Еремеев сунул старушке ключи.
— Анна Павловна, приберите тут, присмотрите. Я попробую в ветлечебницу успеть.
Он поднял четырехпудовое тело пса на руки, и, пачкая куртку и брюки кровью, сбежал по лестнице к машине. Макарычев поспешил распахнуть дверцы, Дельфа уложили на заднее сиденье, подстелив под него еремеевскую куртку.
— Кто же это его так, а? — сочувственно крякнул сержант.
— Потом разберемся. Гони, Макарыч, на Красносельскую. Ветлечебницу знаешь?
— Может, в нашу ветслужбу его?
— Нет, туда… Стоп! Секунду ждать.
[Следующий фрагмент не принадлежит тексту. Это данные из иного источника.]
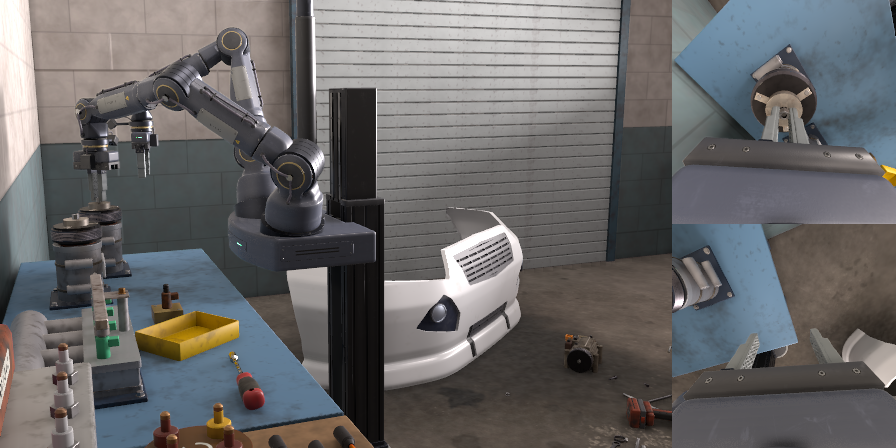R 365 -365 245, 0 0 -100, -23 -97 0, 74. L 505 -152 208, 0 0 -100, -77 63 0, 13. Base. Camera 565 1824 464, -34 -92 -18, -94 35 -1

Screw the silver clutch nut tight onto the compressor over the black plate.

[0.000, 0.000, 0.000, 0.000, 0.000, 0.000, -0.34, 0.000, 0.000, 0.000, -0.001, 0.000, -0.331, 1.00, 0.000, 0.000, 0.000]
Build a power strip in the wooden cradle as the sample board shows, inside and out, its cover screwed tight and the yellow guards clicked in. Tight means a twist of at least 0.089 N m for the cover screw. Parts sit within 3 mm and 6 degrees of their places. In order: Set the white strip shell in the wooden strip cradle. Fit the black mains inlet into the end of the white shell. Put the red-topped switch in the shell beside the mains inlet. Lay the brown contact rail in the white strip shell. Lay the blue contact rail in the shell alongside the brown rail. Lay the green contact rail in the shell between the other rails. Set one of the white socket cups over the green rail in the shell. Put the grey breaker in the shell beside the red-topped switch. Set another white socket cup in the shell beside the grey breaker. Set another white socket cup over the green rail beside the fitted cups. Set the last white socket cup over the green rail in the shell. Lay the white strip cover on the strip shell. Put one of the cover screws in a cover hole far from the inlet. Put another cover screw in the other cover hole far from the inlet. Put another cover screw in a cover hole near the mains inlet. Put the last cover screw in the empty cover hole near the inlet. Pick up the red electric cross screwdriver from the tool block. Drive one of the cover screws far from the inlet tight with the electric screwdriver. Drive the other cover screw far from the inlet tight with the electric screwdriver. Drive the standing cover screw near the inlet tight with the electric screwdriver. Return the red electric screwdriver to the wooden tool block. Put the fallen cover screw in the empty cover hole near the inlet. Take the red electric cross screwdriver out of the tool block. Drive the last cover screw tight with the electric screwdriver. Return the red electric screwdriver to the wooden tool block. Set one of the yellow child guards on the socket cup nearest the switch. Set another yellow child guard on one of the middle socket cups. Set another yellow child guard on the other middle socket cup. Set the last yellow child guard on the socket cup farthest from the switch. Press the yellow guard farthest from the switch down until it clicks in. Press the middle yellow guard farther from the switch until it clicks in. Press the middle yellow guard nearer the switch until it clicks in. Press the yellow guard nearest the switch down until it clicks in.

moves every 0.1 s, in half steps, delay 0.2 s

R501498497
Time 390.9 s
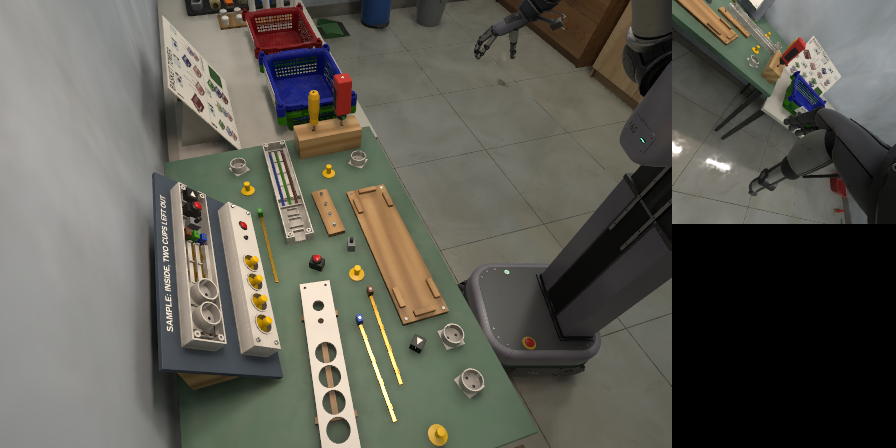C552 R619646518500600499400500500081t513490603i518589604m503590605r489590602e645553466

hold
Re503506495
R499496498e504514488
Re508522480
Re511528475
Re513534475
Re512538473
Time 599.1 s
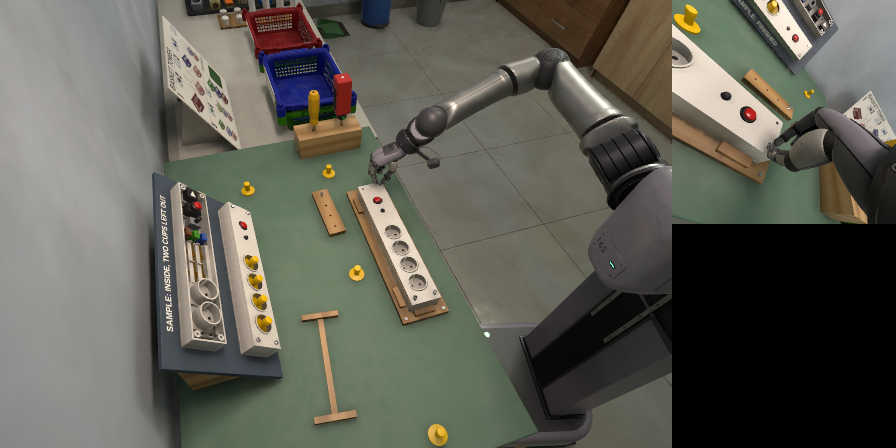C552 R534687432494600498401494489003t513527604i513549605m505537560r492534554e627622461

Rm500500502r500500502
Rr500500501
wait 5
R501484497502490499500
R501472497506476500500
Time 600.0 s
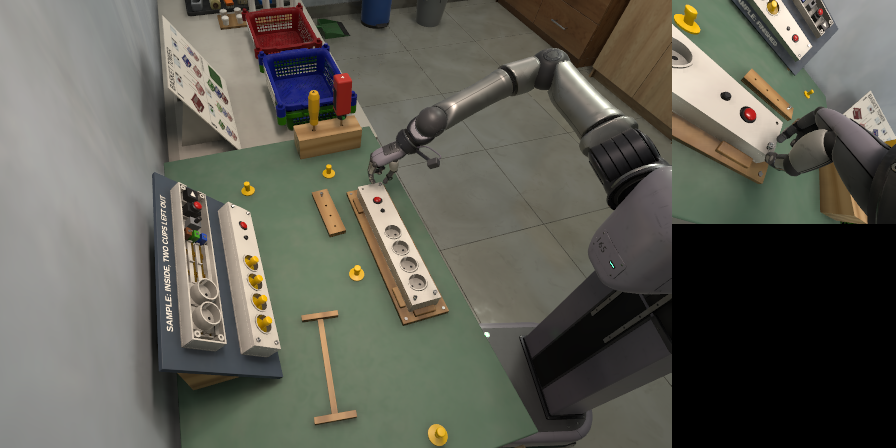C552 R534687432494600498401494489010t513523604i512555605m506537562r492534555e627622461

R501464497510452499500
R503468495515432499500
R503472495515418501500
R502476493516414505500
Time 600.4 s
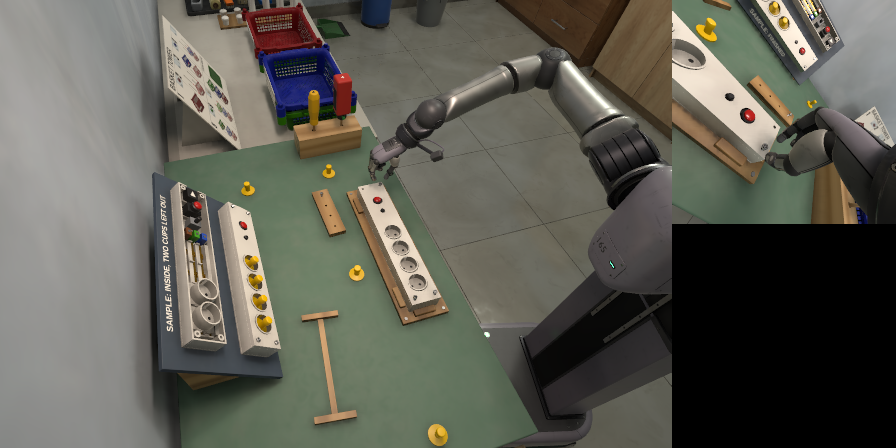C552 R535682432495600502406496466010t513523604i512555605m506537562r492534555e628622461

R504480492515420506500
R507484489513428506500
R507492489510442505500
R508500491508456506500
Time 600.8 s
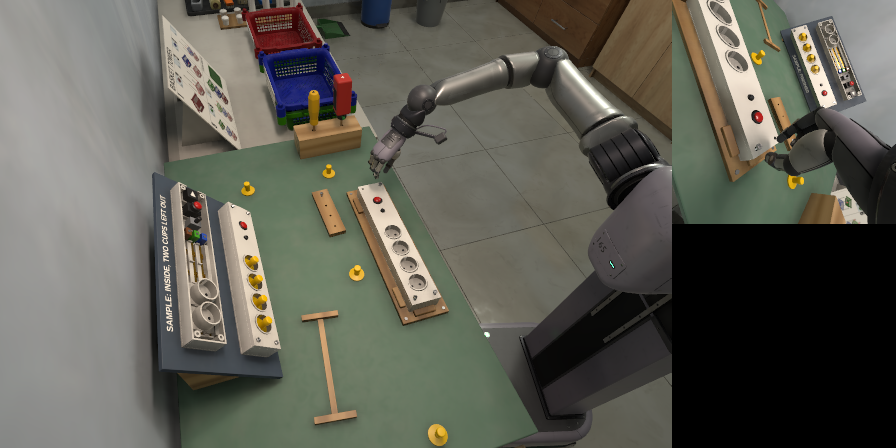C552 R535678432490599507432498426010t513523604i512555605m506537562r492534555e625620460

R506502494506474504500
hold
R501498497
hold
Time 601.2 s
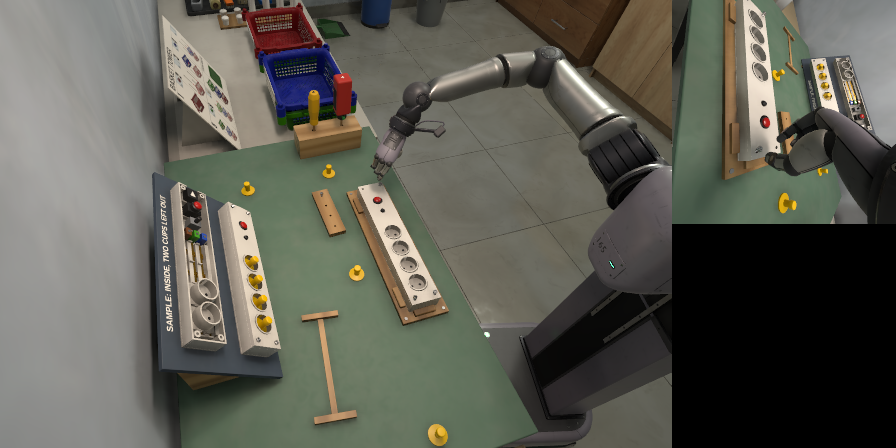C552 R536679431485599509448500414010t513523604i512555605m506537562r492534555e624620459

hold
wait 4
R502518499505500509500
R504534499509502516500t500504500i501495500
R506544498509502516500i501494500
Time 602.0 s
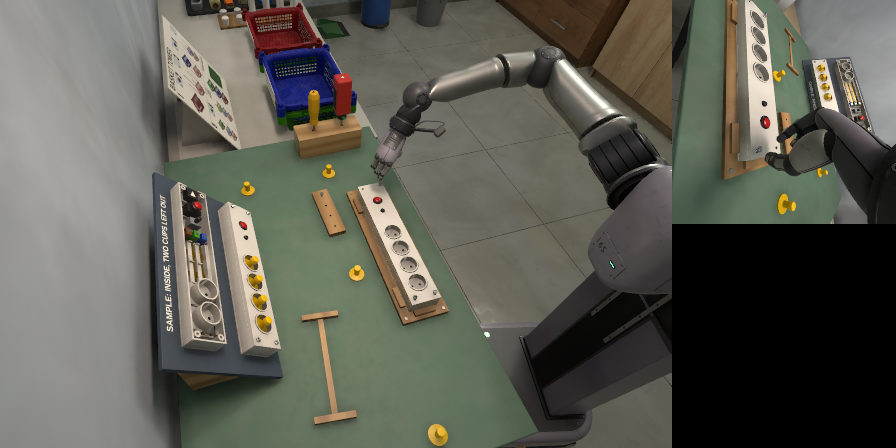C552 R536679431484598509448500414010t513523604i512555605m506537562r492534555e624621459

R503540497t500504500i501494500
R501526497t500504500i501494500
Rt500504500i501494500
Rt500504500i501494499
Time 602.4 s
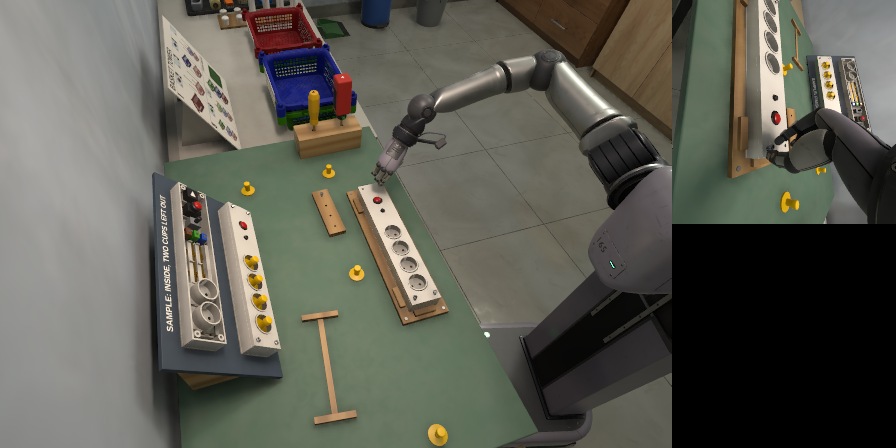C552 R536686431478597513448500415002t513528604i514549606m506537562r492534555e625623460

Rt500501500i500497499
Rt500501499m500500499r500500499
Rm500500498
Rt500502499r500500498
Потерпи, Дельфик, потерпи!
Он еще раз взбежал по лестнице. Анна Павловна замывала кровавую лужу в прихожей.
— Забыли что?
— Тут чемоданчик такой был… Черненький…
Метнулся в комнату. Неужели взяли? Тридцать тысяч, все прахом… И ордена, и кортик. У, гады!..
Но «тревожный» чемоданчик стоял там, где он его оставил — под столом. Не взяли! Дельф отстоял. Не пустил. Ну, конечно же, они вошли… Пока вскрывали дверь, он не лаял. Кавказские овчарки, волкодавы, поджидают врага в лежке и молча. Потом нападают. Напал. Не завидую тому, кто шел первым. Со страху стали стрелять. Да разве такую махину одной пулей уложишь? В башку не попали, в сердце, вероятно, тоже, бросились наутек.
Ну, Дельфинчик, выручил! Ну, родимый, спасибо!
Но кто? Эти, из белого «мерса»? Ладно, потом разберемся… Собаку спасать надо!
И все же он не пожалел минуту, чтобы разглядеть повнимательней кровавые следы на полу. Уж очень четко и нагло проступали они на линолеуме. Линогравюры, а не следы. Чаще других повторялся отпечаток подошвы сорок четвертого размера с характерной подковообразной фигурой в протекторе каблука. Он запомнил эту кровавую литеру «U»…
Патрульный «жигуль» вырулил на Большую Черкизовскую, и Еремеев включил синюю мигалку. Дорогу!
Пес слегка постанывал на выбоинах в асфальте, на перепутьях трамвайных рельсов. Значит, слава Богу, жив еще… «Живи, миленький, держись, браток», — умолял его и вслух, и про себя Еремеев.
— Сколько ему? — спрашивал Макарычев.
— Только что два стукнуло.
— Самый расцвет. Юноша по их собачьим меркам. Должен сдюжить, Орестыч. Ты так не мандражи. Обойдется.
— Понимаешь, Макарыч, собака — это меньшее, конечно, чем человек, но большее, чем животное.
— Да это ты мне не объясняй. Сам десять лет эрделя держал. Долли. Ох, и классная, я тебе скажу, сука была…
В ветлечебницу стояла длиннющая очередь. Но никто и слова не сказал, когда Еремеев пронес на руках окровавленного пса прямо в смотровую.
— Лазарь Моисееич, спасите Дельфа! Вы его знаете… Любое лекарство. Чего бы не стоило. Валютой плачу. Спасите!
— Несите в операционную! Быстро! Раны резаные?
— Огнестрельные. Я вам ассистировать буду.
— Мойтесь! Зоя Дмитриевна — ножницы и бритву!
Из Дельфа извлекли две пули. Третья, пробив складки шеи, прошла навылет. Сшили перебитую артерию, загипсовали раздробленное предплечье…
Еремеев открыл чемоданчик, отсчитал пять стодолларовых бумажек и сунул их в карман ветврачу.